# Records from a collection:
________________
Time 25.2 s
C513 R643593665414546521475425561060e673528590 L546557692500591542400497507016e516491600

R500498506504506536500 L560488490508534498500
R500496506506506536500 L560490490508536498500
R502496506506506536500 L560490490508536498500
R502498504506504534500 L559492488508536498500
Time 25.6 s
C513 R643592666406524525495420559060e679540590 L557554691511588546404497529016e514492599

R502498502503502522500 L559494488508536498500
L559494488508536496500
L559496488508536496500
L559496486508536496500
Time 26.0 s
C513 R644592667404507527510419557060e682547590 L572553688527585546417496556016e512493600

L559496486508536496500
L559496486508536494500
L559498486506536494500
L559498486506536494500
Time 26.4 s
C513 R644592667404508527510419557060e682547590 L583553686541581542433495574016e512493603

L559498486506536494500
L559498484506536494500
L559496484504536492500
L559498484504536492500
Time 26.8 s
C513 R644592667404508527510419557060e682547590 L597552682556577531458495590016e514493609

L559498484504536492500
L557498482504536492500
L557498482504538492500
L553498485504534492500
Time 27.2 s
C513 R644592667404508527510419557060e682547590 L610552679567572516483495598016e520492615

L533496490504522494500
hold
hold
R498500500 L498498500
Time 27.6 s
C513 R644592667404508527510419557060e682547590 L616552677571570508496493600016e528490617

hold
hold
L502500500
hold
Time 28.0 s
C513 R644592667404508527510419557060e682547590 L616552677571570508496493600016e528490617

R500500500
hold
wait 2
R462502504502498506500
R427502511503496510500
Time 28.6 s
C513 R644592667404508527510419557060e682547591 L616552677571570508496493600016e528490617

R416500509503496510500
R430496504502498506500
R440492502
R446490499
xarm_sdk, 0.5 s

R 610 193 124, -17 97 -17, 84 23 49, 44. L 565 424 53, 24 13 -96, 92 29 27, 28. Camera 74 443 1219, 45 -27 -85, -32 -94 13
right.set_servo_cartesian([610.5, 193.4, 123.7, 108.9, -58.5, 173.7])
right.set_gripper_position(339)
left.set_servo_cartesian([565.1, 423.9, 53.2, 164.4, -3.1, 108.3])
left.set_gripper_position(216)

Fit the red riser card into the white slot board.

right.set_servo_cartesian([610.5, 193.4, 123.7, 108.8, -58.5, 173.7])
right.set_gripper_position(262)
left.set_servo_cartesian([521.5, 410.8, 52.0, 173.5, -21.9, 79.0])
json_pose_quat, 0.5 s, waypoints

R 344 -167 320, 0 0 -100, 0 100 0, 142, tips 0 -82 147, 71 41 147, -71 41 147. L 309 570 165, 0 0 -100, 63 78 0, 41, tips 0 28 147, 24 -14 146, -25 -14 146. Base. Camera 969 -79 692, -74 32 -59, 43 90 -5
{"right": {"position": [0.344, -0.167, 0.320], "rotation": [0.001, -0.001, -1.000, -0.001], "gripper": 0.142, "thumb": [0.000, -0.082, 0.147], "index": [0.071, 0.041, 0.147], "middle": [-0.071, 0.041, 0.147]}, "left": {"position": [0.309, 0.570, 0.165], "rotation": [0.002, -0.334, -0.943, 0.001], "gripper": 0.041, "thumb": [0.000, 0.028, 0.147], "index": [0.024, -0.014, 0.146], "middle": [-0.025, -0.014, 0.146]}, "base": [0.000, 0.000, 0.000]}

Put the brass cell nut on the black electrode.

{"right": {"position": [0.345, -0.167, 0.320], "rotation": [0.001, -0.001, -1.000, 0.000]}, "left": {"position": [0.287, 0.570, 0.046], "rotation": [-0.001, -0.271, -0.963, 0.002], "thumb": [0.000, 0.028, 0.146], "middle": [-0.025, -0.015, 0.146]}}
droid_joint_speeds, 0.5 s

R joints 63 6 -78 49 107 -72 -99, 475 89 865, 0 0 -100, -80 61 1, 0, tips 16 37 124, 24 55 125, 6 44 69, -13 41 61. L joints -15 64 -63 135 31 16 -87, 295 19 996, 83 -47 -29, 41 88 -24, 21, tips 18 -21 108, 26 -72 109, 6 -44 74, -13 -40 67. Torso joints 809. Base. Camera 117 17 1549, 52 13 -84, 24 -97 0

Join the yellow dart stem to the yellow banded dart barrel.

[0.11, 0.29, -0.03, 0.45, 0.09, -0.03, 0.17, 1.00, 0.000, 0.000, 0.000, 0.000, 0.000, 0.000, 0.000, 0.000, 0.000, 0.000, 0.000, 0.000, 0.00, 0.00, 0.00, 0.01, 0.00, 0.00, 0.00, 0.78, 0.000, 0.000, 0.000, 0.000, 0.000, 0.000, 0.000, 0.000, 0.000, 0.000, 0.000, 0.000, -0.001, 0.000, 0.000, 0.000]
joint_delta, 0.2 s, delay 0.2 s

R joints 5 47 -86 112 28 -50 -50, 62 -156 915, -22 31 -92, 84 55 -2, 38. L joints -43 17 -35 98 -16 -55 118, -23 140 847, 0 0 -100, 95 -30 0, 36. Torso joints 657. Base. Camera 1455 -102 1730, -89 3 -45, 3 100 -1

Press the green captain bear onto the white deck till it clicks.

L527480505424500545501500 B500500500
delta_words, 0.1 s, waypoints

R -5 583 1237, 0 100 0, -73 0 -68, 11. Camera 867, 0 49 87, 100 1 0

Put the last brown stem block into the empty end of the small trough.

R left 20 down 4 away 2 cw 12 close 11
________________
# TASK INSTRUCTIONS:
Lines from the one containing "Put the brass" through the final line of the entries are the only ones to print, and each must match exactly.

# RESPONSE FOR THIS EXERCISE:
Put the brass cell nut on the black electrode.

{"right": {"position": [0.345, -0.167, 0.320], "rotation": [0.001, -0.001, -1.000, 0.000]}, "left": {"position": [0.287, 0.570, 0.046], "rotation": [-0.001, -0.271, -0.963, 0.002], "thumb": [0.000, 0.028, 0.146], "middle": [-0.025, -0.015, 0.146]}}
droid_joint_speeds, 0.5 s

R joints 63 6 -78 49 107 -72 -99, 475 89 865, 0 0 -100, -80 61 1, 0, tips 16 37 124, 24 55 125, 6 44 69, -13 41 61. L joints -15 64 -63 135 31 16 -87, 295 19 996, 83 -47 -29, 41 88 -24, 21, tips 18 -21 108, 26 -72 109, 6 -44 74, -13 -40 67. Torso joints 809. Base. Camera 117 17 1549, 52 13 -84, 24 -97 0

Join the yellow dart stem to the yellow banded dart barrel.

[0.11, 0.29, -0.03, 0.45, 0.09, -0.03, 0.17, 1.00, 0.000, 0.000, 0.000, 0.000, 0.000, 0.000, 0.000, 0.000, 0.000, 0.000, 0.000, 0.000, 0.00, 0.00, 0.00, 0.01, 0.00, 0.00, 0.00, 0.78, 0.000, 0.000, 0.000, 0.000, 0.000, 0.000, 0.000, 0.000, 0.000, 0.000, 0.000, 0.000, -0.001, 0.000, 0.000, 0.000]
joint_delta, 0.2 s, delay 0.2 s

R joints 5 47 -86 112 28 -50 -50, 62 -156 915, -22 31 -92, 84 55 -2, 38. L joints -43 17 -35 98 -16 -55 118, -23 140 847, 0 0 -100, 95 -30 0, 36. Torso joints 657. Base. Camera 1455 -102 1730, -89 3 -45, 3 100 -1

Press the green captain bear onto the white deck till it clicks.

L527480505424500545501500 B500500500
delta_words, 0.1 s, waypoints

R -5 583 1237, 0 100 0, -73 0 -68, 11. Camera 867, 0 49 87, 100 1 0

Put the last brown stem block into the empty end of the small trough.

R left 20 down 4 away 2 cw 12 close 11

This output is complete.